A Confederate statue was reinstalled in DC. What is the status of other ones?
The National Park Service announced in August that it would reinstall a statue of Confederate general Albert Pike that was torn down in June 2020, and last week it did just that. The Trump administration has made moves to reinstall similar statues that have been removed throughout the years.
There had been opposition to the statue of Pike, a slave owner who was said to be “instrumental” in forming the Ku Klux Klan, for years, The Washington Post reported. The Washington, D.C. Council first petitioned the federal government to remove it in 1992. Other Confederate monuments have seen similar calls to be taken down.
Southern Poverty Law Center’s “Who’s Heritage” map shows that there’s around 480 that have been removed. Rivka Maizlish, a senior research analyst with the SPLC, told Al.com in April, when the latest “Who’s Heritage” report came out, that “there are still a majority that are coming down rather than being put back up or in a stasis situation.”
“But the number that are getting taken down has gotten smaller in the last five or 10 years,” she said.
Through the project, the SPLC identified more than 2,000 Confederate symbols in public areas, including 685 monuments and the names of schools and roads.
Much attention has been paid to the Confederate symbols taken down in 2020, following racial justice protests after Derek Chauvin, a white Minneapolis police officer, killed George Floyd, a Black man. The SPLC, in a previous iteration of the Who’s Heritage report, found that at least 160 public Confederate symbols were taken down in 2020.
However, the movement against Confederate symbols started before that, the SPLC noted.
“…This movement has been going on since the 19th Century, the movement to put them up and the movements to put them down,” Maizlish said to Al.com.
Where were the monuments taken down?
Statues of Confederate officials were put up in the nineteenth and twentieth centuries, as part of the “Lost Cause” movement, which sought to recast the Confederacy in a better light. Since then, numerous states removed them.
Virginia, at the end of 2020, led the country in removing Confederate symbols with 71, followed by North Carolina with 24 at the time. Alabama has done the same with 18 monuments or symbols since 2018.
A notable instance in Virginia was when protests in Richmond pulled down a bronze statue of Confederate president Jefferson Davis using ropes, splashed the monument with paint and hung a noose made out of toilet paper around it. That statute eventually went on display in a museum in Richmond, though David Cunningham, a sociology professor for Washington University in St. Louis, writing for The Conversation, noted it was preserved in its degraded state and displayed on its back.
Other felled monuments have also ended up in museums, as well as cemeteries and in some cases storage.
An exhibit that debuted Oct. 23 in Los Angeles called “Monuments” that’s co-organized and co-presented by the Museum of Contemporary Art and the Brick features some Confederate statues that are paired with contemporary artworks. Monuments in the exhibition “will be shown in their varying states of transformation, from unmarred to heavily vandalized,” the exhibit’s website said. Of the almost a dozen statues, only one has been changed. Artist Kara Walker took pieces of a Stonewall Jackson sculpture and reconfigured them for her piece.

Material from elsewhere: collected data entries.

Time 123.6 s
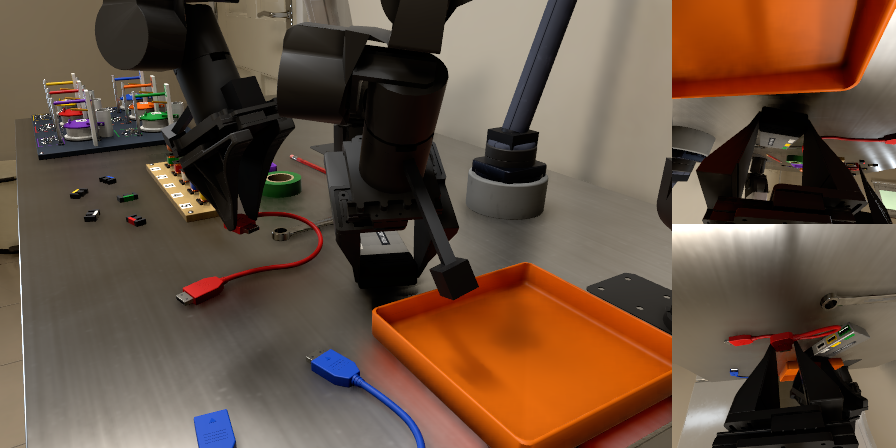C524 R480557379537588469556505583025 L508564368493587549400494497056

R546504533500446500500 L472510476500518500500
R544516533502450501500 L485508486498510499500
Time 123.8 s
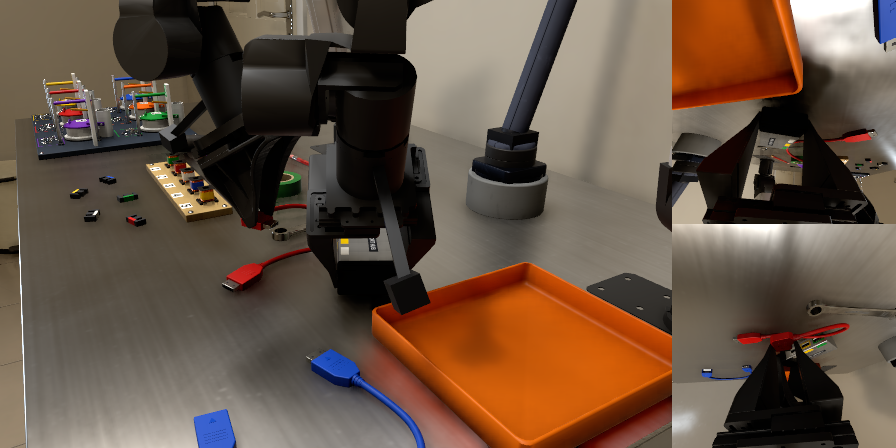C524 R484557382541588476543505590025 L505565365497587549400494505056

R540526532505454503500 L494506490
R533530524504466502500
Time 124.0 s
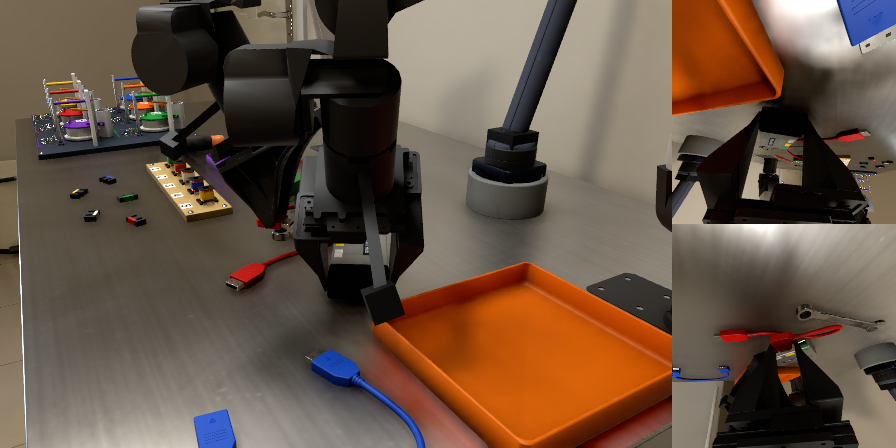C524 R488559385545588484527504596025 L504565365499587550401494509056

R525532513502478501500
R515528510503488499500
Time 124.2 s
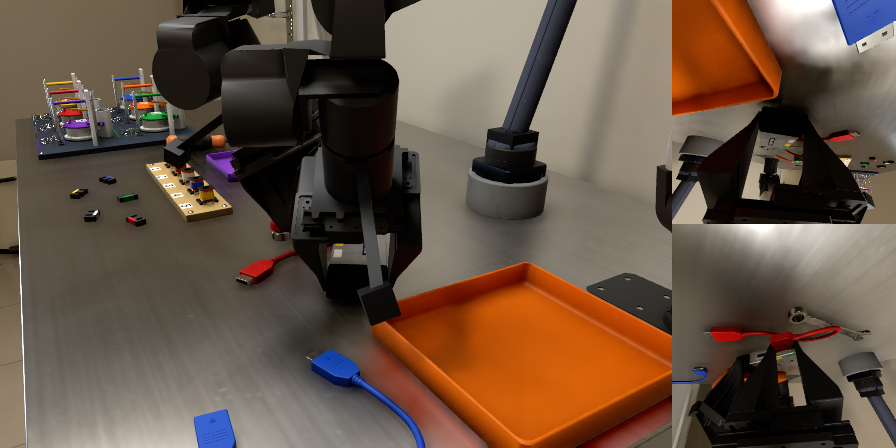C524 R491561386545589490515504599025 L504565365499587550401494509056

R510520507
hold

“Suddenly everyone thinks that we’re doing this in response to our president, which isn’t at all the case. This is more a case of the political moment coming around to capture us,” MOCA senior curator Bennett Simpson said in an interview with the Los Angeles Times.
Trump administration moves to reinstall Confederate statues
Earlier this year, President Donald Trump signed an executive order to restore these monuments, which he said “remind Americans of our extraordinary heritage, consistent progress toward becoming a more perfect Union, and unmatched record of advancing liberty, prosperity and human flourishing.”
As part of this, the “Reconciliation Monument,” a statue once removed from Arlington National Cemetery that honors Confederate Soldiers, is set to be returned in 2027 after a $10 million refurbishment.
“Unlike the Left, we don’t believe in erasing American history — we honor it,” Defense Secretary Pete Hegseth wrote on X after the announcement.
Opponents say, though, these monuments celebrate white supremacists and slave owners.
“President Trump’s latest attempt to erase our history and restore Confederate memorials around the country, despite ongoing opposition from communities who support their removal, is a blatant attempt to mask racism and white supremacy as patriotism,” Margaret Huang, president and CEO of the SPLC, said after the order came out. “President Trump is trying to glorify people who wanted to preserve chattel slavery and destroy the United States instead of honoring those who fought to make this a better nation. Americans, especially Black and Brown Americans, will never forget the decades of oppression that so many communities endured.”